FIG. 2 is a block diagram illustrating a functional configuration of the substrate processing system.
FIG. 3 is a perspective view illustrating an example of a substrate processing apparatus.
FIG. 4 is a perspective view illustrating an example of a substrate processing apparatus.
FIG. 5 is a diagram illustrating how unit numbers and layout numbers are assigned.
FIG. 6 is a block diagram illustrating an internal configuration of the substrate processing apparatus.
FIG. 7 is a block diagram illustrating an internal configuration of the substrate processing apparatus.
FIG. 8 is a diagram exemplifying a warning screen for warning a malfunction;
FIG. 9 is a diagram for explaining flow recipe data and unit processing data.

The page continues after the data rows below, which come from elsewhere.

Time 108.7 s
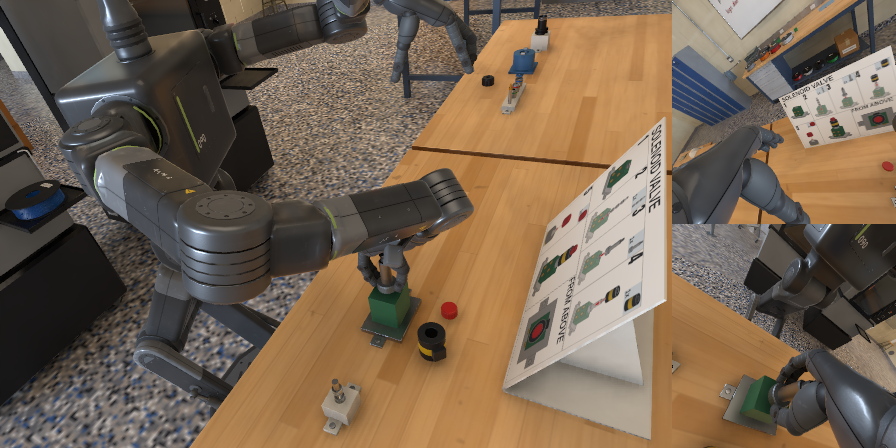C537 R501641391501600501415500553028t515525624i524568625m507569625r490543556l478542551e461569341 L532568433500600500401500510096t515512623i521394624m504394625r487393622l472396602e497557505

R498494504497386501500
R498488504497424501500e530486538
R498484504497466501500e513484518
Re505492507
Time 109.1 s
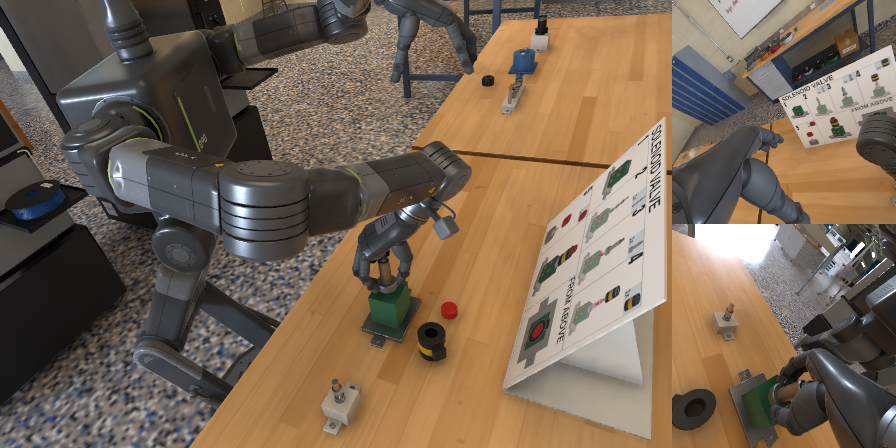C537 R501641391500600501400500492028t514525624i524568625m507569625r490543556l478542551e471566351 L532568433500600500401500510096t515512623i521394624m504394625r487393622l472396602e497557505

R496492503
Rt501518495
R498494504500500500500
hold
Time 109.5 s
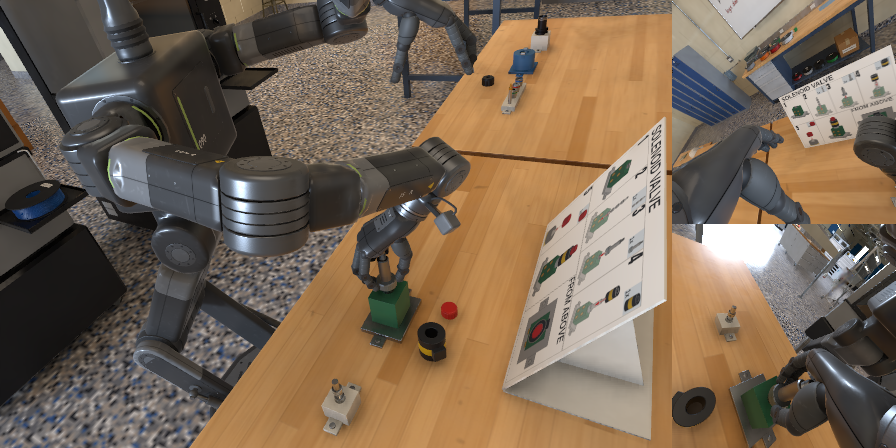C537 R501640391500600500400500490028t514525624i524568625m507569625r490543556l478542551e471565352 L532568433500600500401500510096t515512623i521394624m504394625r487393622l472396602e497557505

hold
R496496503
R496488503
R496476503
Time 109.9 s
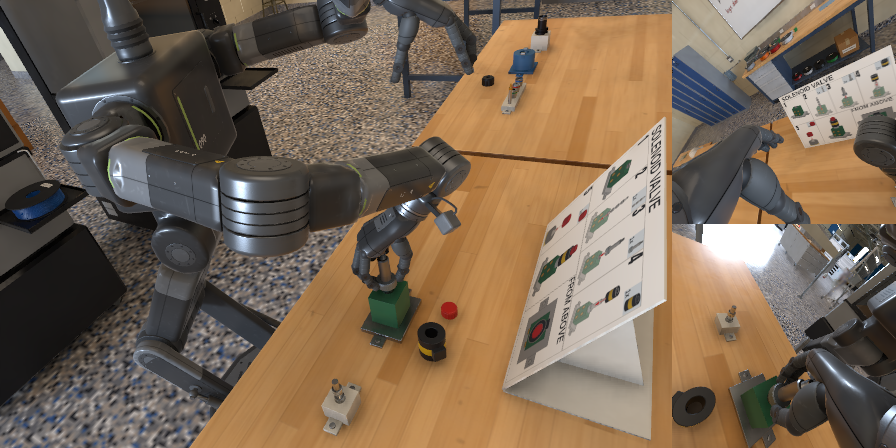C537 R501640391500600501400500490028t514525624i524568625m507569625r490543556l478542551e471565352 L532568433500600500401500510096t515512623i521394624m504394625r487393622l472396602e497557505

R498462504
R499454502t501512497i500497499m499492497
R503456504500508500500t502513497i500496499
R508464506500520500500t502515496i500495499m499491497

FIG. 10 is a diagram for explaining flow recipe data and unit processing data.
FIG. 11 is a diagram illustrating display of a flow recipe after recipe copying.
FIG. 12 is a diagram illustrating display of a flow recipe after recipe copying.
[Explanation of symbols]
1 Substrate processing system
100,200 substrate processing equipment
130, 512 storage unit (storage means, identification information storage means)
511 control unit (management means)
530, DP display
CR1, CR2 control unit (management means, self-device management means)
L1 to L12 Layout number (first identification information)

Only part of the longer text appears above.